Tabel 3 Logit Binomial Model Estimasi-Kinerja
Bisnis
Tabel 3 rincian koefisien yang
diperkirakan untuk tiga wilayah dan semua model logit daerah menganalisis
kinerja bisnis. Para Hosmer-Lemeshow uji statistik p value untuk Model 1 adalah
bermakna (p <0,05). Model ini menunjukkan cocok merata selama rentang data.
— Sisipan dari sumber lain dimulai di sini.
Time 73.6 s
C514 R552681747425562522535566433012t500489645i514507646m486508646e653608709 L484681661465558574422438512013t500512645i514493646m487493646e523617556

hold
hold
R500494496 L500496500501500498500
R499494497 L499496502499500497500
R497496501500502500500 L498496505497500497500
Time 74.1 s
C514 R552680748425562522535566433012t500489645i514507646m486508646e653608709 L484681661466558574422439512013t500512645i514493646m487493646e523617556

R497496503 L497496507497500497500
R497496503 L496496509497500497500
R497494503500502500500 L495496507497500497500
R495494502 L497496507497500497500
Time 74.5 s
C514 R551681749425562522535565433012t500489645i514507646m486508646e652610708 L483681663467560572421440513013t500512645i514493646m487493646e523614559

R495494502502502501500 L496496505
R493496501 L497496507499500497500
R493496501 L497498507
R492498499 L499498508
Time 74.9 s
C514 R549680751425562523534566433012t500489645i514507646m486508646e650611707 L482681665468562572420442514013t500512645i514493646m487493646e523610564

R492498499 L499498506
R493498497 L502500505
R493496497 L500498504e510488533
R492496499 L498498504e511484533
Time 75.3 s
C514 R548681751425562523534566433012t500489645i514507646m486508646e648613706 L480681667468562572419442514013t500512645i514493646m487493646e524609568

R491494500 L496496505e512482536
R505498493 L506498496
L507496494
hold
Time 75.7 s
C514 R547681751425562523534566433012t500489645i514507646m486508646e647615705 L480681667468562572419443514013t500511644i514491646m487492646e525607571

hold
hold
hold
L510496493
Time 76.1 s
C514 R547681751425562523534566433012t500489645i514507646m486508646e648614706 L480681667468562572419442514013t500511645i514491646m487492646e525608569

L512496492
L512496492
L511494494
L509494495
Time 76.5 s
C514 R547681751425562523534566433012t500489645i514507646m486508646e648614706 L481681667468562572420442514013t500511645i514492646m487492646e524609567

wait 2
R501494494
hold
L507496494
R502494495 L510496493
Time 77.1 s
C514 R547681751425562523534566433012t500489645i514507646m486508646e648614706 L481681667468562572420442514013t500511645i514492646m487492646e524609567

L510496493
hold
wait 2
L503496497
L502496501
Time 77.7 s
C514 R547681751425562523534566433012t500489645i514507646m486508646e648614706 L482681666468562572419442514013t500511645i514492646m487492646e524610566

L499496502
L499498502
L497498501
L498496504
Demikian juga, tabel klasifikasi menunjukkan bahwa distribusi nilai variabel
terikat adalah kemampuan dan bahkan model yang kuat. Analisis sensitivitas juga
menunjukkan persentase yang benar 81,7 persen atau 54,5-93,9 persen. Namun,
model 2, 3 dan 4 menunjukkan distribusi yang tidak merata dari nilai-nilai
variabel dependen dan semua variabel kelembagaan (variabel independen) tidak
signifikan. Oleh karena itu, dalam bagian ini kita tidak dapat menganalisis
Model 2, 3 dan 4 secara rinci
Tabel 3 dalam Model 1 menunjukkan
hasil untuk ukuran struktur insentif. Koefisien variabel insentif dalam Model 1
menunjukkan efek positif yang kuat pada kinerja bisnis dan secara statistik
signifikan. Oleh karena itu, kita dapat mengatakan bahwa insentif koefisien
yang positif dan signifikan, yang ditunjukkan lembaga perubahan otonomi daerah
berdasarkan variabel insentif dikaitkan dengan probabilitas peningkatan kinerja
bisnis yang sukses.
Tabel 3 juga menunjukkan pentingnya
variabel kelembagaan untuk kinerja bisnis. Koefisien indikator lain kelembagaan
di Model 1 menunjukkan hubungan negatif yang kuat antara kinerja bisnis yang
buruk dan variabel institusional seperti, lobi, konflik politik, kebijakan
ketidakpastian dan keamanan hak milik. Namun, semua indikator variabel
kelembagaan (variabel independen) tidak signifikan, kecuali variabel insentif.
Seperti yang diprediksi oleh teori bahwa ada hambatan kelembagaan untuk
melakukan bisnis di tiga sampel wilayah, terutama di era transisi.
Tidak ada komentar:
Posting Komentar
Catatan: Hanya anggota dari blog ini yang dapat mengirim komentar.